内閣府は、最新となる2019年度版の『高齢社会白書』を6月18日に閣議決定した。

この中にわずかだが、孤独死についてのデータがある。

東京23区内における一人暮らしで65歳以上の人の自宅での死亡者数は、平成29(2017)年に3333人。この数が、前年度の3179人を上回り、過去最多を記録したのだ。この白書からは、つまり高齢者に限っても、統計上、孤独死が増え続けていることが明らかになる。現に同白書によると、平成15(2003)年の1451件からほぼ右肩上がりで上昇を続け、現在は約2倍以上に増加している。

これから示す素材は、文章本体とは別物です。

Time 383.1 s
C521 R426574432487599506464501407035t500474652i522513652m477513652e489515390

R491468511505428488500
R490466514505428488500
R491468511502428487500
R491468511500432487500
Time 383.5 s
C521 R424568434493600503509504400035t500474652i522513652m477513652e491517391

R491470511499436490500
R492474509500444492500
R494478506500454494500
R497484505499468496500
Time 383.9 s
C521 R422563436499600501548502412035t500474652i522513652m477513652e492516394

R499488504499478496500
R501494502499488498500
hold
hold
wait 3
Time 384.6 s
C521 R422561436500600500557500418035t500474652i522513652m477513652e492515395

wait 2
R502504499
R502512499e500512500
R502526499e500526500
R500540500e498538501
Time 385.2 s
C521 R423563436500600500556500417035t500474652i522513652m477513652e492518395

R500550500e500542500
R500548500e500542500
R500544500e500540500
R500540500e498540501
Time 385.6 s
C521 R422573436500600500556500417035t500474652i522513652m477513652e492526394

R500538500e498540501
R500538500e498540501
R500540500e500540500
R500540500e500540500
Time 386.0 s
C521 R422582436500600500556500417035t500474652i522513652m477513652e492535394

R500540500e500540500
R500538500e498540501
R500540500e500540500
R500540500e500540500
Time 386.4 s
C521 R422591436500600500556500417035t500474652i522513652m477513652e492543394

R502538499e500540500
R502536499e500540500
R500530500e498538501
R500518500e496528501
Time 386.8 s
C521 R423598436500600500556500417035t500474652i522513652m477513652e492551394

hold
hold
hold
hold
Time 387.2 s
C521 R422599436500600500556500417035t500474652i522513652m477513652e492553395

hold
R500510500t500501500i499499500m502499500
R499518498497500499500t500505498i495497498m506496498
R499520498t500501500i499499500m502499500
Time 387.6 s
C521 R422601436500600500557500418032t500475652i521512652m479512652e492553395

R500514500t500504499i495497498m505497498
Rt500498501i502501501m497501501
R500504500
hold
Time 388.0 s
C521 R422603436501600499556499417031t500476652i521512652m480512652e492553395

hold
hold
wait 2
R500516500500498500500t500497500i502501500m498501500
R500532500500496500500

また、同白書では、孤立死(誰にも看取られることなく亡くなった後に発見される死)を身近な問題だと感じる一人暮らし世帯では50.8%と5割を超えている。

もはや、孤独死は誰にとっても他人事ではない。

長年現場を取材している立場からすると、高齢者は一律に発見、日数も早いという特徴がある。それに比べて、明らかに現役世代は長期間発見されず、悲惨な状態で見つかるケースが多いのだ。

孤独死は高齢者だけの問題ではない。政府が現役世代まで引き延ばして統計を取れば、きっと恐るべき数字がたたき出されるはずである。国が現役世代の孤独死の統計を取り、その実態が公にされることで、山田さんのような死を迎える人が少しでも減るような社会を望んでやまない。